Попросила воды, большой стакан воды, и подождала, пока тело отправит ей сигнал. Пошевелила рукой, потом ногой, поднесла руку к глазам, разжала один за другим пальцы, снова их сжала и не почувствовала ничего особенного. Все как всегда. И тогда ее переполнила невероятная легкость и невероятная благодарность.
— Я не заржавела, — прошептала она.
Бредит, подумал Филипп, склонившись над сестрой и заметив ее восхищенную улыбку.
— Все закончилось. Мне больше не страшно… Я не заржавела…
Она взяла руку брата и положила себе на сердце. В жестяной коробочке билось сердце, наполненное новой кровью, очищенное от всех болезней прошлого, от всей тяжести прошлого. Легкое сердце так и прыгало в ее груди: она даже испугалась, что оно выскочит наружу, и придержала его рукой.
— Видишь там свет? — спросила она брата, показывая на белый лучик, скользнувший между задернутых штор.
Он повернул голову и вгляделся. Раз сестре так нужно, чтобы он увидел, он увидит. Заметил дрожащее сияние между двумя полотнищами белой ткани.
— Там, — настаивала она, — между шторами…
Он сказал, что да. Видит.
— Это я, видишь, я… И на этот раз справилась сама, совсем одна. Без тебя и без никого…
Она улыбнулась ему. Уже не улыбкой путешественницы по сонным далям, бросающей свое тело во власти неведомых сил, а улыбкой настоящей женщины, его сестры, которая решила жить во что бы то ни стало.
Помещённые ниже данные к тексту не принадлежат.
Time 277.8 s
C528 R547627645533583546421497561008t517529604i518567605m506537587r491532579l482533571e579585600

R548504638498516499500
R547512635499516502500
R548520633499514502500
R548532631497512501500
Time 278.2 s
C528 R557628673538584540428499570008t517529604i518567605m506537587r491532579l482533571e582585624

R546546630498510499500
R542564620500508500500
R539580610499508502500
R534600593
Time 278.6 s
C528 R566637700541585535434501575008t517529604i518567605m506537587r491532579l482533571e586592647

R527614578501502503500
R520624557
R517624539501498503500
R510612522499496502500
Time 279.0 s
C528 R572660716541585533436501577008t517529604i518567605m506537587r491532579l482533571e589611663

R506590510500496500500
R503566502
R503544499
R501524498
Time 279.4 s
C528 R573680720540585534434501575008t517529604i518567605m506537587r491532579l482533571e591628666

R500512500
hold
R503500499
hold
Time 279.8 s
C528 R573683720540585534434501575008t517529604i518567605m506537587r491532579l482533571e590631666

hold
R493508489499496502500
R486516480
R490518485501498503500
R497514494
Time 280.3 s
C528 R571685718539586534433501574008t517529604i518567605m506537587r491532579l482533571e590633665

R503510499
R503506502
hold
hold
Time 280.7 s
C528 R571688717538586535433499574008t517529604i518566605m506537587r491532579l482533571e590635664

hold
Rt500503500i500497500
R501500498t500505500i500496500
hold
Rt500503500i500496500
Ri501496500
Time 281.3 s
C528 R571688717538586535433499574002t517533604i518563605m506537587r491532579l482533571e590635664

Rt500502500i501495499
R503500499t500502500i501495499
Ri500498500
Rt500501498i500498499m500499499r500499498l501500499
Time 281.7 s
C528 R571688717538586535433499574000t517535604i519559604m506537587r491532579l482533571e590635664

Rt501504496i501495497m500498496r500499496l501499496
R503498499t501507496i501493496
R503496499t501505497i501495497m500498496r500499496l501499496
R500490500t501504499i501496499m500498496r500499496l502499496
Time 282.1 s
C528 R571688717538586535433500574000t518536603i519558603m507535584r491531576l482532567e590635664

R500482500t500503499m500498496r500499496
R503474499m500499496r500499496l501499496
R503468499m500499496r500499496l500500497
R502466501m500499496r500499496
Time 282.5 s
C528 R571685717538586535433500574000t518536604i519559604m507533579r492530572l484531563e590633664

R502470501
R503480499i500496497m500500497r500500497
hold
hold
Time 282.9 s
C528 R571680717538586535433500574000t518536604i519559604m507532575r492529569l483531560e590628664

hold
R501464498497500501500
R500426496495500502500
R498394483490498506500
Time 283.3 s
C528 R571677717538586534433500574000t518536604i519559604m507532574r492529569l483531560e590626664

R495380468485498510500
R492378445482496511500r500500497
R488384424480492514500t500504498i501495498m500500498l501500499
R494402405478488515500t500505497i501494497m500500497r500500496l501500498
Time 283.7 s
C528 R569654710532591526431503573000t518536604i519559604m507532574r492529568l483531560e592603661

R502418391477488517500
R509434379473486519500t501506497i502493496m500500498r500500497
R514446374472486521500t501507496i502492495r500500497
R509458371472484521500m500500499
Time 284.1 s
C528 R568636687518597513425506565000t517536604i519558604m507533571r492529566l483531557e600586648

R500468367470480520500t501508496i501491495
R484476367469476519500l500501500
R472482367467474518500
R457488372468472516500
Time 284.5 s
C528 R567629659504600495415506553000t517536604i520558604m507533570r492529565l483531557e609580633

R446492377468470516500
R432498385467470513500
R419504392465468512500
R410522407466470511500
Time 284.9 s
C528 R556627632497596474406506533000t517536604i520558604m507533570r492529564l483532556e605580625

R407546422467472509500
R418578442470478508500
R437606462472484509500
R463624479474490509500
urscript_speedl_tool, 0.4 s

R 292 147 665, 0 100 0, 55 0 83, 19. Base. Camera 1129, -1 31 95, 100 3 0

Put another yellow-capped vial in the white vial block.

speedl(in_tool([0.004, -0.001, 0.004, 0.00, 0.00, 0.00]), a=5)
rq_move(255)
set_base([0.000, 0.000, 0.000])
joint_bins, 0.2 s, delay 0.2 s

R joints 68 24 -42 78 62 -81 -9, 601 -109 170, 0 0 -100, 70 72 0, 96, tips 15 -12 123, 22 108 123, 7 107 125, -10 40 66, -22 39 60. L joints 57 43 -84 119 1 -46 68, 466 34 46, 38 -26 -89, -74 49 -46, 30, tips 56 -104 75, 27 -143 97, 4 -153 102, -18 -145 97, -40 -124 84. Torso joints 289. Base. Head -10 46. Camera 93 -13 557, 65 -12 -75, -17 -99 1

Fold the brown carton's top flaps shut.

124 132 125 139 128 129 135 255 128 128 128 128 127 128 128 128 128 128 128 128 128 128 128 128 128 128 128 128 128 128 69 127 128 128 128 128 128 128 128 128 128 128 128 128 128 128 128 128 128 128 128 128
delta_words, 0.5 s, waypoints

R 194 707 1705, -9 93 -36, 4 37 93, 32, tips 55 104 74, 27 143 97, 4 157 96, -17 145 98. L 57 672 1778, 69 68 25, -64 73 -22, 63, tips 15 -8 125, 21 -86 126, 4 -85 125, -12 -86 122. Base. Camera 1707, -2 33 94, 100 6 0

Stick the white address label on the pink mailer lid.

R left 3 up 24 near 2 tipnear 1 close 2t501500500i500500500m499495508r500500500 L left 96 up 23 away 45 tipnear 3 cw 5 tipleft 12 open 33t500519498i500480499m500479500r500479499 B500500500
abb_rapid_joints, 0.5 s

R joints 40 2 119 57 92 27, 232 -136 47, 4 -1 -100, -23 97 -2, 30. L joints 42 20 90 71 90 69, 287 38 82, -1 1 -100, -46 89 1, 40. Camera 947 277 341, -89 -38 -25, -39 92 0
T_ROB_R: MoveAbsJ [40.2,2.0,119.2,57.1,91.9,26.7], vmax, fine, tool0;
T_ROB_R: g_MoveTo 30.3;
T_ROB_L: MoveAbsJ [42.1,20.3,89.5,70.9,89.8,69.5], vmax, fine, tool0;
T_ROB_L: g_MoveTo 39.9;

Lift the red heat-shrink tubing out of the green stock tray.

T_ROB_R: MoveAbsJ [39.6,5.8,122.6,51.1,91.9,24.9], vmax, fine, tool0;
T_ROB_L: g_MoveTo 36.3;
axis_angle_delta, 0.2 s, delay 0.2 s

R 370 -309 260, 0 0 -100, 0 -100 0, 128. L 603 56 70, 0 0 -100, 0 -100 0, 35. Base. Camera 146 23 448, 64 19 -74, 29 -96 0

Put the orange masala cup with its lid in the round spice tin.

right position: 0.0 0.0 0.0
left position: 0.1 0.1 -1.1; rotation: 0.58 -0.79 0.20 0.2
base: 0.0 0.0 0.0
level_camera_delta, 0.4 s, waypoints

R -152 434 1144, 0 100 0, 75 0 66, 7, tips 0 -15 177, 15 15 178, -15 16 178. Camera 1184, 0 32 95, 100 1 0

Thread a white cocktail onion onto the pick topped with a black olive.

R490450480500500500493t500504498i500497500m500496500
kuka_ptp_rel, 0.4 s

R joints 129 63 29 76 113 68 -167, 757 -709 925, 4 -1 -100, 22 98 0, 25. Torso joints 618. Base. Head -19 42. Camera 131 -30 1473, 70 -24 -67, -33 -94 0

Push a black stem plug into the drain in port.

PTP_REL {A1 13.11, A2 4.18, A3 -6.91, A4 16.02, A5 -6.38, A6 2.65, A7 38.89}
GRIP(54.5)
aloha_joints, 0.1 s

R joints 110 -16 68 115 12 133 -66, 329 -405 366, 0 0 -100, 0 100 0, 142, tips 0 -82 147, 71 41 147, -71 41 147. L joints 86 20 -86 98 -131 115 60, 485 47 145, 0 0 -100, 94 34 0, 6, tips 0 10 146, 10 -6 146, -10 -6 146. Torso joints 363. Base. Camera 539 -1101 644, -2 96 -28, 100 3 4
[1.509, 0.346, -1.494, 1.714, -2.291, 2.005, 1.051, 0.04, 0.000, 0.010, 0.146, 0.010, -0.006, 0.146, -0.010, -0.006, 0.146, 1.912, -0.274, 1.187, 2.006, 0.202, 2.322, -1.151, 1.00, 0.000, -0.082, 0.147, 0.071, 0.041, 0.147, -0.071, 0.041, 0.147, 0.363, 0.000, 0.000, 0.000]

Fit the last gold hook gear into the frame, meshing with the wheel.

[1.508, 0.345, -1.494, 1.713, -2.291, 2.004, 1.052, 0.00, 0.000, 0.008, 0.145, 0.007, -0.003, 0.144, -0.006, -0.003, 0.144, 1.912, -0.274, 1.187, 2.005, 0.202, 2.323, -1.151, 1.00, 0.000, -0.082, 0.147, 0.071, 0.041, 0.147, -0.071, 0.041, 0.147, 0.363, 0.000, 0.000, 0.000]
Рафа сидит неподвижно. Он не может двигаться. Парализован своей виной, своей застарелой жаждой мести, которой так долго жил. Он не покидает мастерской. Задвинул засов. Больше никто к нему не войдет. Он ждет ее звонка. Как раньше. Ничего не может делать, только сидит в углу мастерской и ждет ее возвращения. На этот раз она ушла еще дальше, и с кем-то ему незнакомым. Молчать и ждать… Очередная их история, история без слов, когда все время и все пространство заполняется одним большим «прости», единственным лекарством от всех болезней.
Он может говорить только с Филиппом, потому что ему не нужно ничего говорить. Их обоих связывает беспомощное молчание, когда человек ничего не знает, хочет высказаться, объяснить — но не может. Он звонит Филиппу каждый день, утром и вечером. Спрашивает, есть ли новости. Филипп отвечает односложно — да, нет, и никогда не зовет к себе.